Las posturas “anti” (“antiespañola”, “antivasca” o “anti-lo-que-sea”) hunden sus raíces en el mantillo de la ignorancia, son regadas por el agua de crispación y la alientan las brisas de un errático aislamiento del mundo exterior. En ningún país de los considerados civilizados sería posible que una institución subnacional aprobase una propuesta unilateral que violase el espíritu de convivencia y la letra de la ley suprema del estado-nación al que pertenece. Y cualquiera le recuerda al lehendakari o al president que ellos son también “Estado”. Mientras tanto, los ciudadanos asisten atónitos a un sainete más bien grotesco donde se permite a cargos electos -que cobran sus sueldos de los contribuyentes- bordear la Constitución hasta extremos de franca violación.
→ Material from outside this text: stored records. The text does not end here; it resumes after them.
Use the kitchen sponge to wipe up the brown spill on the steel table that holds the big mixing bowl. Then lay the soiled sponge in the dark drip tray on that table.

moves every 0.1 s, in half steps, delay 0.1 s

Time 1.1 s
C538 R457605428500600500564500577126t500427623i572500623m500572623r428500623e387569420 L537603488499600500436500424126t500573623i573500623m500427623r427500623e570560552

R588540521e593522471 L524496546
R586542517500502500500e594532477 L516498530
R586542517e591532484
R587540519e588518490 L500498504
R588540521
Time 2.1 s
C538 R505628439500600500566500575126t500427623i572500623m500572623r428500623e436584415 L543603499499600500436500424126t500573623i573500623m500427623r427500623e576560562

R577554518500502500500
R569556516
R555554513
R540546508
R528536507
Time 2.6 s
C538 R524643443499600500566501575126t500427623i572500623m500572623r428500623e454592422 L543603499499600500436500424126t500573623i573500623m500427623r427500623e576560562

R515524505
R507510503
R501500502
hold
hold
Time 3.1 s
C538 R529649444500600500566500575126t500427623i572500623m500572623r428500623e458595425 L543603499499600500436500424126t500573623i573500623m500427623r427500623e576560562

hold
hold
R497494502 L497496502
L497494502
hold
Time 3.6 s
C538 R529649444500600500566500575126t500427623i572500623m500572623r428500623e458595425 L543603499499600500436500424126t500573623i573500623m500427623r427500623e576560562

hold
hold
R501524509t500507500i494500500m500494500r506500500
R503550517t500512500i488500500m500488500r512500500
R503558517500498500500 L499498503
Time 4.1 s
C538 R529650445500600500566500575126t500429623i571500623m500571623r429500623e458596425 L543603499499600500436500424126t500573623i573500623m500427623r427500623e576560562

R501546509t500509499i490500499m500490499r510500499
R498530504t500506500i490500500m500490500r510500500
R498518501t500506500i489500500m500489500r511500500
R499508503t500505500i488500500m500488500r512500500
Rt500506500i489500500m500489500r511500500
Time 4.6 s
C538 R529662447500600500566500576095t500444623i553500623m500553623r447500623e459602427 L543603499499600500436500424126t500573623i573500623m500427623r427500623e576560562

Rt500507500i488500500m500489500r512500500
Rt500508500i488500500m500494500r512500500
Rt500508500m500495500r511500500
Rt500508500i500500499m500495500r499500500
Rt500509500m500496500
Da la sensación que la jungla de leyes y normas de nuestro sistema jurídico se aplica sólo al que las cumple. Al contrario que ocurre en las democracias consolidadas respetuosas con su estado de derecho, donde se respira un clima de libertad en el que predomina el principio de “todo está permitido excepto lo que está prohibido”, aquí no está claro lo que está prohibido o permitido a la hora de la verdad. Todo depende de quién cometa el crimen o el delito, qué apoyos tenga y en qué contexto nos encontremos. Sorprendentes ejemplos no faltan. Cabe aprobar el carnet de conducir tras haber atropellado mortalmente a una persona e intentar luego encubrir el homicidio. Organizar una conspiración es relativamente fácil, muy rentable y apenas recibe castigo (recordemos el 23-F y otras conjuras no necesariamente fabricadas por militares). No es de extrañar que se permita la “españofobia” y su institucionalización hasta formar parte de nuestro paisaje cotidiano. Así lo permiten los gritos de los menos y el silencio prudente de los más. Eso sí: que la ciudadanía no se olvide de pagar sus impuestos, trabajar fuera de horario, soportar los atascos y carecer de servicios públicos de calidad.

Cabe preguntarse si el proceso de negociación sobre el Estatut no es más que un nuevo baile de máscaras para asustar al rebaño de la opinión. Si es así, estamos ante una nueva serie de globos sonda para distraer al público mientras no se adopta ninguna medida para la mejora real de la mayoría. Así llevamos más de año y medio: tirando de aquí y de allá, pero sin nada concreto. Abstenerse de tomar decisiones y permitir riesgos innecesarios para la unidad del país no es sensato. Por cierto: ¿dónde está la política social prometida para compensar el denostado aznarato?

Aquí, por lo visto, sólo puede uno sentirse vasco, catalán, aranés, astur o vecino de la República independiente de Triana (ya casi cantonalizada por las obras del “Metro”). Mientras, Europa se siente lejos (por superior), se rechaza lo español (por inferior) y corremos a encerrarnos en nuestras respectivas aldeas identitarias. Ojalá termine pronto este patético akelarre.